In January 2017, we established interstitial brachytherapy service in our institution to treat patients with cervical cancer. The first few insertions were performed under anesthetist-administered deep sedation or general anesthesia (GA) in an operating theatre. However, anesthetist covering was neither readily nor regularly available, as the operating theatre was a shared resource with other surgical specialties. Faced with limited access to anesthetist covering and after a discussion with our anesthesia colleagues, we started to perform interstitial brachytherapy insertions under non-anesthetist-administered moderate sedation in the operating theatre and later on, in a radiation oncology facility. Currently, published reports on the use of moderate sedation for interstitial brachytherapy are rare. Therefore, the aim of our study was to assess the feasibility of moderate sedation for interstitial brachytherapy, using hybrid intracavitary and interstitial applicators in the outpatient setting, and to identify factors influencing the insertion and procedural time.

Material and methods

This was a retrospective review of patients, with biopsy-proven cervical cancer who underwent interstitial brachytherapy using hybrid intracavitary and interstitial applicators from March 2017 to March 2020. During this period, a total of twenty-three consecutive patients with non-metastatic cervical cancer and the ASA physical status I-II underwent forty-seven insertions of interstitial brachytherapy in department of radiation oncology (DRO) of the National Cancer Centre Singapore. All patients were staged according to the International Federation of Gynecology and Obstetrics (FIGO) staging system [20]. All patients signed an informed consent form allowing their clinical data to be collected and used for the purpose of research. Data were prospectively documented, and retrospectively collected and analyzed. All patients were treated with external beam radiotherapy (EBRT), between 45 Gy and 50.4 Gy, in 1.8 Gy per fraction. Chemotherapy consisted of weekly cisplatin of 40 mg/m2 up to six cycles was given concurrently with EBRT. Brachytherapy was commenced either within the final week or within 1 week of finishing EBRT. No chemotherapy or EBRT were allowed on the days of brachytherapy.

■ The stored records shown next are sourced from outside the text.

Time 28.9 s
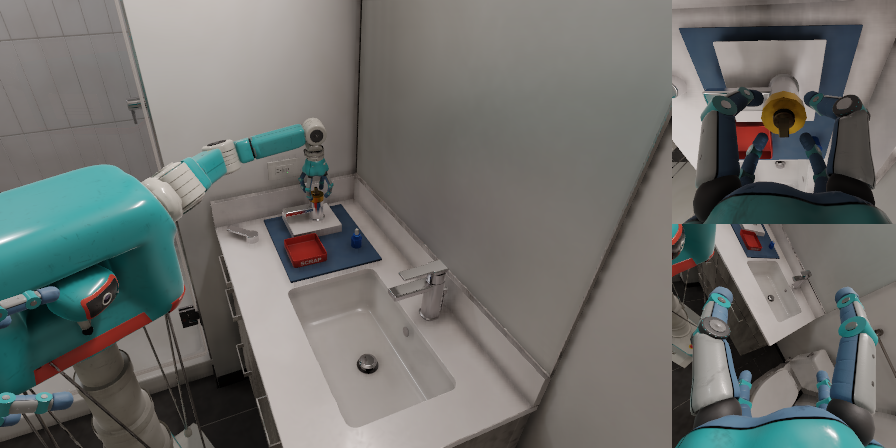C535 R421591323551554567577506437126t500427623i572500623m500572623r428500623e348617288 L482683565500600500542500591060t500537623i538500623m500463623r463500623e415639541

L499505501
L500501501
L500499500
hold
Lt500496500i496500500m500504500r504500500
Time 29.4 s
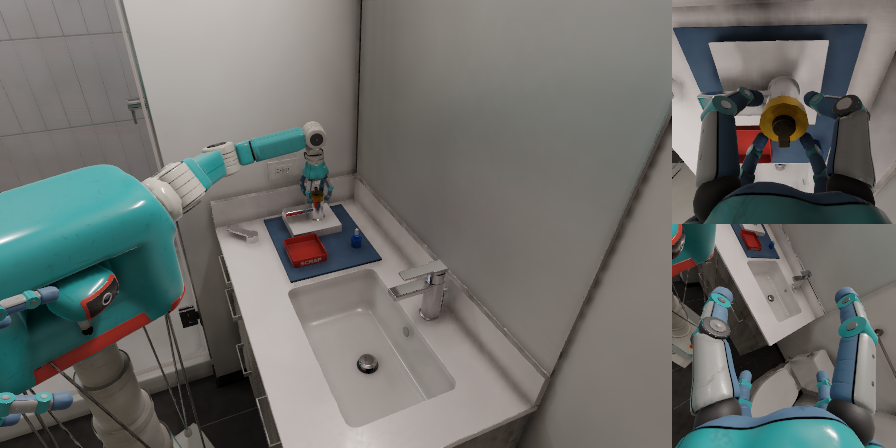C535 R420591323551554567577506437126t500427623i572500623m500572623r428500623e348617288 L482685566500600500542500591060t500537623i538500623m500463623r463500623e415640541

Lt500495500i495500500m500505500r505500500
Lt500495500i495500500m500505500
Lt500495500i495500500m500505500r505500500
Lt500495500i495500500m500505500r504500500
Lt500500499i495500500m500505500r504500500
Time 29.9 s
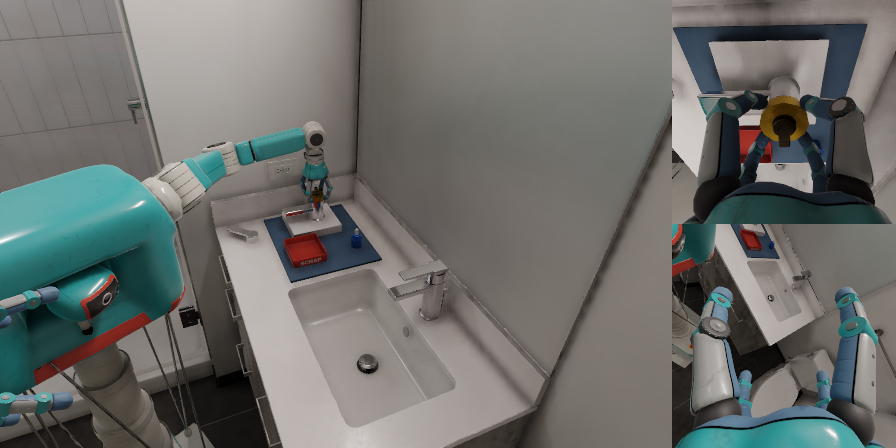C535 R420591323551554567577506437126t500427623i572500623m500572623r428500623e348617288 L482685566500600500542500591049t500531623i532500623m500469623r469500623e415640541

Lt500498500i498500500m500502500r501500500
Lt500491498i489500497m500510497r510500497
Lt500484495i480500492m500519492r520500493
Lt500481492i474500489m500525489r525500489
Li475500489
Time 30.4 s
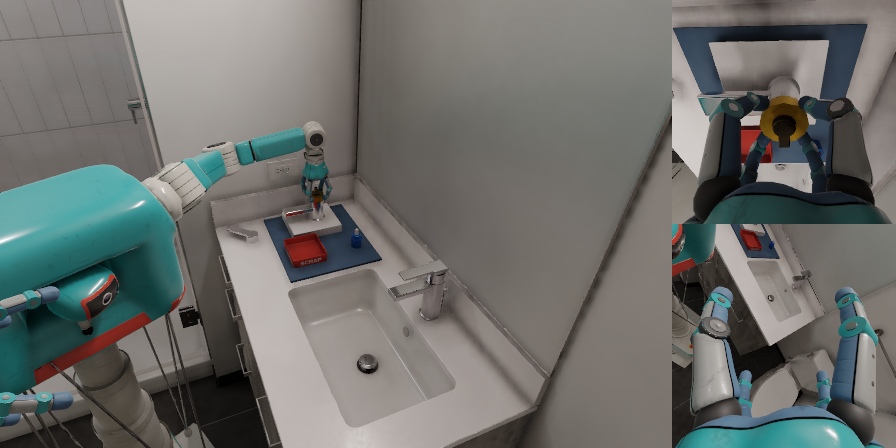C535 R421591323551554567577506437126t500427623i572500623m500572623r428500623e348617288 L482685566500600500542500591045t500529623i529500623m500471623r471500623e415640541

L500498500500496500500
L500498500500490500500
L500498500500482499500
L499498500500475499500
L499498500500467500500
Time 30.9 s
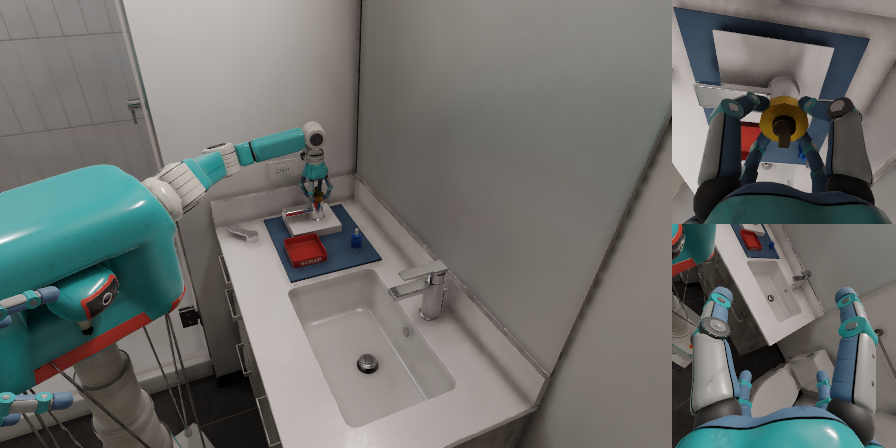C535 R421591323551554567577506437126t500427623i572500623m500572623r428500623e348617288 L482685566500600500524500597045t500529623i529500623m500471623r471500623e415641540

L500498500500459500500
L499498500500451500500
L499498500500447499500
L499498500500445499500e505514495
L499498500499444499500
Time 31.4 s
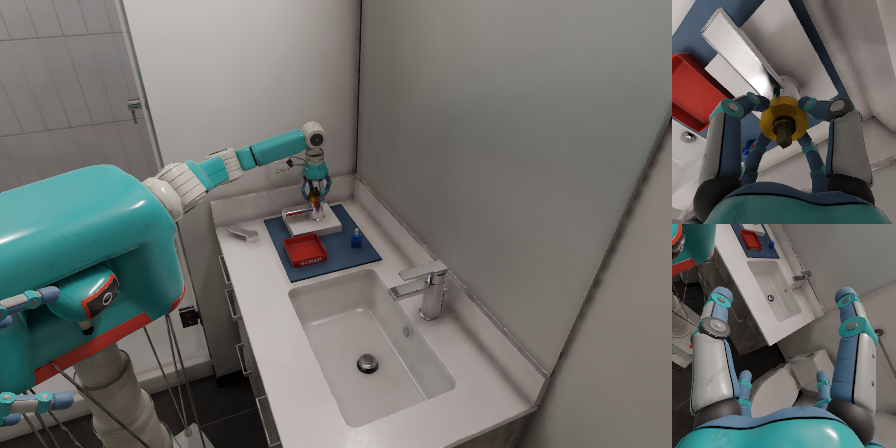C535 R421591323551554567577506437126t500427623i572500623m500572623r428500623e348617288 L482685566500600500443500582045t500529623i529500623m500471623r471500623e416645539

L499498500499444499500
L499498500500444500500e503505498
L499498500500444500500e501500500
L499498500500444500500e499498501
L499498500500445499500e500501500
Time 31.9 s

Patients’ selection and pre-sedation assessment

One week before the first session of brachytherapy, all patients underwent magnetic resonance imaging (MRI) of pelvis without applicator in situ to evaluate the topography of residual tumor and to identify the need for interstitial needles based on the predicted isodose distribution of intracavitary brachytherapy alone in order to increase the likelihood of optimal needle placement at the actual time of brachytherapy application. The number, position, and depths of the required needles were pre-planned by a radiation oncologist, with inputs from a radiologist and brachytherapy physicist. MRI T2-weighted images were used, taking into account an offset of 5 mm from the tip of the needle to the first dwell position. A dedicated interstitial brachytherapy insertion suite was established in DRO in 2019. Patient-related procedures involved five different rooms, such as insertion suite, computed tomography (CT) simulator, MRI scanner, observation room, and brachytherapy treatment room, all located in the same building and on the same floor. Figure 1 shows the simplified floor plan of the interstitial brachytherapy facility at the DRO. Before 2019, all interstitial brachytherapy insertions were performed in an operating theatre in the same building, but on a different floor. In every case, the same radiation oncologist performed the interstitial brachytherapy procedure from pre-planning to removal of applicators. The types of hybrid applicators in our department were tandem and ring-based: interstitial ring CT/MR applicator, and tandem and ovoids-based: Venezia advanced gynecological applicator and Utrecht interstitial CT/MR applicator. The choice of applicator type was determined by the radiation oncologist, based on applicator availability, patient’s anatomy, and tumor topography.
All patients were assessed by the same radiation oncologist before brachytherapy, with a written consent for procedure and sedation obtained. Pre-brachytherapy evaluation included an assignment of ASA physiologic status classification [21] based on patient’s medical history, physical examination, and review of pre-brachytherapy laboratory tests. Anesthetist referral and management are mandatory for severely compromised or medically unstable patients (e.g., ASA status III or IV, anticipated difficult airway, or severe congestive heart failure). If there was a doubt surrounding the safety or feasibility, such as anxious or phobic patients to undergo non-anesthetist-administered sedation, an anesthetic review was obtained.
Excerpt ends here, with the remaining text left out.